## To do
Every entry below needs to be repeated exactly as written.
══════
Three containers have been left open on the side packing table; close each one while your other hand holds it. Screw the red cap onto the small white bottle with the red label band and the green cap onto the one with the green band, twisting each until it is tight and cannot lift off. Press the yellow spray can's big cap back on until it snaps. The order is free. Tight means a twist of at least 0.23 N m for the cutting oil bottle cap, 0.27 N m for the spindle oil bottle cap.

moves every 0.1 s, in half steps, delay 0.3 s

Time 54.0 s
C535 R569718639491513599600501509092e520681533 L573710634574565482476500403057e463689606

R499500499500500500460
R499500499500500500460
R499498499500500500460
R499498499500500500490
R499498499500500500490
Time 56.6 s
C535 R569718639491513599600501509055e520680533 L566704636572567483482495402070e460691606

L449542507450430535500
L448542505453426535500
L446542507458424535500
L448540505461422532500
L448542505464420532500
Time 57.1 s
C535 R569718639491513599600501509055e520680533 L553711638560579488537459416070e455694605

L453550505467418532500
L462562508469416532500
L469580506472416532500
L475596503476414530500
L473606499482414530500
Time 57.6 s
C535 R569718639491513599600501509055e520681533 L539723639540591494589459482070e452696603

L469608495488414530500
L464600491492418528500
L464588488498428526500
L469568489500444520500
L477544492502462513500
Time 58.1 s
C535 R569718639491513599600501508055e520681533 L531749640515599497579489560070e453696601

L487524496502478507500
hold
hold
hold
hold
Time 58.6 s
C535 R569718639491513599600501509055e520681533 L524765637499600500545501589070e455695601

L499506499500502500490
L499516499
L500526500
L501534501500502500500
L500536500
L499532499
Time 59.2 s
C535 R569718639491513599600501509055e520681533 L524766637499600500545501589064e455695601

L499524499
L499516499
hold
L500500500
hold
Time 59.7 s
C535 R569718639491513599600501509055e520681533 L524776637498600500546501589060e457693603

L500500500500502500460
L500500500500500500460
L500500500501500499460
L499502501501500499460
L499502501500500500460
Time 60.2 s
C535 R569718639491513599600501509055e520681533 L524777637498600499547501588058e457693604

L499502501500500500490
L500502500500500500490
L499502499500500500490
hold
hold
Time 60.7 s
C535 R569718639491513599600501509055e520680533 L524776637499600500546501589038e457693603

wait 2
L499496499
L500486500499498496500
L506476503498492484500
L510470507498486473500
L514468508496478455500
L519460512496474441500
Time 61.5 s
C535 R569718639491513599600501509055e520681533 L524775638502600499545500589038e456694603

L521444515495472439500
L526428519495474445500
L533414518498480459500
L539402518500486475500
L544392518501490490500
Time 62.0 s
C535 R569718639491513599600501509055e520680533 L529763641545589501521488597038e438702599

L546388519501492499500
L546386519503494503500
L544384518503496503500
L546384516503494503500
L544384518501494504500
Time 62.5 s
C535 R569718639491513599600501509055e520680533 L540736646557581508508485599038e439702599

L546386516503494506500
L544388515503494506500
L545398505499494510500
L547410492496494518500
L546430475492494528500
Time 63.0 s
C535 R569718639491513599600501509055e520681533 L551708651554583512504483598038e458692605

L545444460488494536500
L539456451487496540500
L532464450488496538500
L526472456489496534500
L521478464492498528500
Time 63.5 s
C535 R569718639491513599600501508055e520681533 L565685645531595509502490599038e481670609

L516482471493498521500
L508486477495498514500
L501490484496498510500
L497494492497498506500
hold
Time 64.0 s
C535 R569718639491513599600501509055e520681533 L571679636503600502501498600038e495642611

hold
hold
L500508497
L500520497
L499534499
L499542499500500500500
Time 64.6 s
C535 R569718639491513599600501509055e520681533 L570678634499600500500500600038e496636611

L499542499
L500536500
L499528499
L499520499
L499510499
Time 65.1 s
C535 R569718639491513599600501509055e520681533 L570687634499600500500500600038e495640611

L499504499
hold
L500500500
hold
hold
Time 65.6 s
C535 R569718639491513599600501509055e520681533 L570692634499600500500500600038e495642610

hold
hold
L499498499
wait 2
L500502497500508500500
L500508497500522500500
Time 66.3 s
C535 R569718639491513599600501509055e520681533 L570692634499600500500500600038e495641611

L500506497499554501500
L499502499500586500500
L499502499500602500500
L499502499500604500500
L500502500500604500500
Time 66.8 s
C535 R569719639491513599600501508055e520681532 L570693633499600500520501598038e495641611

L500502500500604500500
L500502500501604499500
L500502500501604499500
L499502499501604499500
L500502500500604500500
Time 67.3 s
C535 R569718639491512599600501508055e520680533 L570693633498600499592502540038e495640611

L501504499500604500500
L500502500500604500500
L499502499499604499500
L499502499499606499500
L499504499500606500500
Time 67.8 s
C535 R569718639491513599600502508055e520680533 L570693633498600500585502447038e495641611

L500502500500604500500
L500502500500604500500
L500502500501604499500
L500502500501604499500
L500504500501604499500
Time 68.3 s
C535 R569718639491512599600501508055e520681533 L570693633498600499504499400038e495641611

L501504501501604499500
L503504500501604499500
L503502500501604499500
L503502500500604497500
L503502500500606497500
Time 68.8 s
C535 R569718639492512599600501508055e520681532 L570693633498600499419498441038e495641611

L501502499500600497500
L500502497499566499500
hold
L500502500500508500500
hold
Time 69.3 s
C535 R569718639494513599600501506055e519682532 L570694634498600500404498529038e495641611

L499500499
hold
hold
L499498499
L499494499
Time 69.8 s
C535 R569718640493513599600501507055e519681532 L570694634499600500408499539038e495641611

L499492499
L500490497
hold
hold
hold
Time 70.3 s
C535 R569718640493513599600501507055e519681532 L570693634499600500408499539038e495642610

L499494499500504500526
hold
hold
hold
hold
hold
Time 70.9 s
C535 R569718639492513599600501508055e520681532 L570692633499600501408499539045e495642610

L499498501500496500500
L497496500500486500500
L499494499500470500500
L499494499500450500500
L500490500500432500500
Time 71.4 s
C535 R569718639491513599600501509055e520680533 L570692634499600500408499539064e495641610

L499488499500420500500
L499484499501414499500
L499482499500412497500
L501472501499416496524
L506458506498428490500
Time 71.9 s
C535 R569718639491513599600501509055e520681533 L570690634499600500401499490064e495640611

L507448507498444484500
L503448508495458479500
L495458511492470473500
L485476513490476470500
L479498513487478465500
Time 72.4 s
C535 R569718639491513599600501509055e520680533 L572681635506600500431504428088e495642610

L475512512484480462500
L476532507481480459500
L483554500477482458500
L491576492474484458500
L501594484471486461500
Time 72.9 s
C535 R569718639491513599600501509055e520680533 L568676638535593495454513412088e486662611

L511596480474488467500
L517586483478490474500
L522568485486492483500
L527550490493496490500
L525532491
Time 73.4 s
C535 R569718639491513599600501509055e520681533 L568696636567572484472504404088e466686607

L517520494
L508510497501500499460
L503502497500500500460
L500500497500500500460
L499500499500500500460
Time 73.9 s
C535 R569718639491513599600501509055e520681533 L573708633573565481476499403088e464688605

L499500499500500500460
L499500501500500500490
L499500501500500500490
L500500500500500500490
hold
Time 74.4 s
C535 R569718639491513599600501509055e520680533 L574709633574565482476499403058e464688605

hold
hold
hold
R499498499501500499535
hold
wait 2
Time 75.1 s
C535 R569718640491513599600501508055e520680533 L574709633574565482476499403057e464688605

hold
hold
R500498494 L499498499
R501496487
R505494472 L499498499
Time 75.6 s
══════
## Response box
Three containers have been left open on the side packing table; close each one while your other hand holds it. Screw the red cap onto the small white bottle with the red label band and the green cap onto the one with the green band, twisting each until it is tight and cannot lift off. Press the yellow spray can's big cap back on until it snaps. The order is free. Tight means a twist of at least 0.23 N m for the cutting oil bottle cap, 0.27 N m for the spindle oil bottle cap.

moves every 0.1 s, in half steps, delay 0.3 s

Time 54.0 s
C535 R569718639491513599600501509092e520681533 L573710634574565482476500403057e463689606

R499500499500500500460
R499500499500500500460
R499498499500500500460
R499498499500500500490
R499498499500500500490
Time 56.6 s
C535 R569718639491513599600501509055e520680533 L566704636572567483482495402070e460691606

L449542507450430535500
L448542505453426535500
L446542507458424535500
L448540505461422532500
L448542505464420532500
Time 57.1 s
C535 R569718639491513599600501509055e520680533 L553711638560579488537459416070e455694605

L453550505467418532500
L462562508469416532500
L469580506472416532500
L475596503476414530500
L473606499482414530500
Time 57.6 s
C535 R569718639491513599600501509055e520681533 L539723639540591494589459482070e452696603

L469608495488414530500
L464600491492418528500
L464588488498428526500
L469568489500444520500
L477544492502462513500
Time 58.1 s
C535 R569718639491513599600501508055e520681533 L531749640515599497579489560070e453696601

L487524496502478507500
hold
hold
hold
hold
Time 58.6 s
C535 R569718639491513599600501509055e520681533 L524765637499600500545501589070e455695601

L499506499500502500490
L499516499
L500526500
L501534501500502500500
L500536500
L499532499
Time 59.2 s
C535 R569718639491513599600501509055e520681533 L524766637499600500545501589064e455695601

L499524499
L499516499
hold
L500500500
hold
Time 59.7 s
C535 R569718639491513599600501509055e520681533 L524776637498600500546501589060e457693603

L500500500500502500460
L500500500500500500460
L500500500501500499460
L499502501501500499460
L499502501500500500460
Time 60.2 s
C535 R569718639491513599600501509055e520681533 L524777637498600499547501588058e457693604

L499502501500500500490
L500502500500500500490
L499502499500500500490
hold
hold
Time 60.7 s
C535 R569718639491513599600501509055e520680533 L524776637499600500546501589038e457693603

wait 2
L499496499
L500486500499498496500
L506476503498492484500
L510470507498486473500
L514468508496478455500
L519460512496474441500
Time 61.5 s
C535 R569718639491513599600501509055e520681533 L524775638502600499545500589038e456694603

L521444515495472439500
L526428519495474445500
L533414518498480459500
L539402518500486475500
L544392518501490490500
Time 62.0 s
C535 R569718639491513599600501509055e520680533 L529763641545589501521488597038e438702599

L546388519501492499500
L546386519503494503500
L544384518503496503500
L546384516503494503500
L544384518501494504500
Time 62.5 s
C535 R569718639491513599600501509055e520680533 L540736646557581508508485599038e439702599

L546386516503494506500
L544388515503494506500
L545398505499494510500
L547410492496494518500
L546430475492494528500
Time 63.0 s
C535 R569718639491513599600501509055e520681533 L551708651554583512504483598038e458692605

L545444460488494536500
L539456451487496540500
L532464450488496538500
L526472456489496534500
L521478464492498528500
Time 63.5 s
C535 R569718639491513599600501508055e520681533 L565685645531595509502490599038e481670609

L516482471493498521500
L508486477495498514500
L501490484496498510500
L497494492497498506500
hold
Time 64.0 s
C535 R569718639491513599600501509055e520681533 L571679636503600502501498600038e495642611

hold
hold
L500508497
L500520497
L499534499
L499542499500500500500
Time 64.6 s
C535 R569718639491513599600501509055e520681533 L570678634499600500500500600038e496636611

L499542499
L500536500
L499528499
L499520499
L499510499
Time 65.1 s
C535 R569718639491513599600501509055e520681533 L570687634499600500500500600038e495640611

L499504499
hold
L500500500
hold
hold
Time 65.6 s
C535 R569718639491513599600501509055e520681533 L570692634499600500500500600038e495642610

hold
hold
L499498499
wait 2
L500502497500508500500
L500508497500522500500
Time 66.3 s
C535 R569718639491513599600501509055e520681533 L570692634499600500500500600038e495641611

L500506497499554501500
L499502499500586500500
L499502499500602500500
L499502499500604500500
L500502500500604500500
Time 66.8 s
C535 R569719639491513599600501508055e520681532 L570693633499600500520501598038e495641611

L500502500500604500500
L500502500501604499500
L500502500501604499500
L499502499501604499500
L500502500500604500500
Time 67.3 s
C535 R569718639491512599600501508055e520680533 L570693633498600499592502540038e495640611

L501504499500604500500
L500502500500604500500
L499502499499604499500
L499502499499606499500
L499504499500606500500
Time 67.8 s
C535 R569718639491513599600502508055e520680533 L570693633498600500585502447038e495641611

L500502500500604500500
L500502500500604500500
L500502500501604499500
L500502500501604499500
L500504500501604499500
Time 68.3 s
C535 R569718639491512599600501508055e520681533 L570693633498600499504499400038e495641611

L501504501501604499500
L503504500501604499500
L503502500501604499500
L503502500500604497500
L503502500500606497500
Time 68.8 s
C535 R569718639492512599600501508055e520681532 L570693633498600499419498441038e495641611

L501502499500600497500
L500502497499566499500
hold
L500502500500508500500
hold
Time 69.3 s
C535 R569718639494513599600501506055e519682532 L570694634498600500404498529038e495641611

L499500499
hold
hold
L499498499
L499494499
Time 69.8 s
C535 R569718640493513599600501507055e519681532 L570694634499600500408499539038e495641611

L499492499
L500490497
hold
hold
hold
Time 70.3 s
C535 R569718640493513599600501507055e519681532 L570693634499600500408499539038e495642610

L499494499500504500526
hold
hold
hold
hold
hold
Time 70.9 s
C535 R569718639492513599600501508055e520681532 L570692633499600501408499539045e495642610

L499498501500496500500
L497496500500486500500
L499494499500470500500
L499494499500450500500
L500490500500432500500
Time 71.4 s
C535 R569718639491513599600501509055e520680533 L570692634499600500408499539064e495641610

L499488499500420500500
L499484499501414499500
L499482499500412497500
L501472501499416496524
L506458506498428490500
Time 71.9 s
C535 R569718639491513599600501509055e520681533 L570690634499600500401499490064e495640611

L507448507498444484500
L503448508495458479500
L495458511492470473500
L485476513490476470500
L479498513487478465500
Time 72.4 s
C535 R569718639491513599600501509055e520680533 L572681635506600500431504428088e495642610

L475512512484480462500
L476532507481480459500
L483554500477482458500
L491576492474484458500
L501594484471486461500
Time 72.9 s
C535 R569718639491513599600501509055e520680533 L568676638535593495454513412088e486662611

L511596480474488467500
L517586483478490474500
L522568485486492483500
L527550490493496490500
L525532491
Time 73.4 s
C535 R569718639491513599600501509055e520681533 L568696636567572484472504404088e466686607

L517520494
L508510497501500499460
L503502497500500500460
L500500497500500500460
L499500499500500500460
Time 73.9 s
C535 R569718639491513599600501509055e520681533 L573708633573565481476499403088e464688605

L499500499500500500460
L499500501500500500490
L499500501500500500490
L500500500500500500490
hold
Time 74.4 s
C535 R569718639491513599600501509055e520680533 L574709633574565482476499403058e464688605

hold
hold
hold
R499498499501500499535
hold
wait 2
Time 75.1 s
C535 R569718640491513599600501508055e520680533 L574709633574565482476499403057e464688605

hold
hold
R500498494 L499498499
R501496487
R505494472 L499498499
Time 75.6 s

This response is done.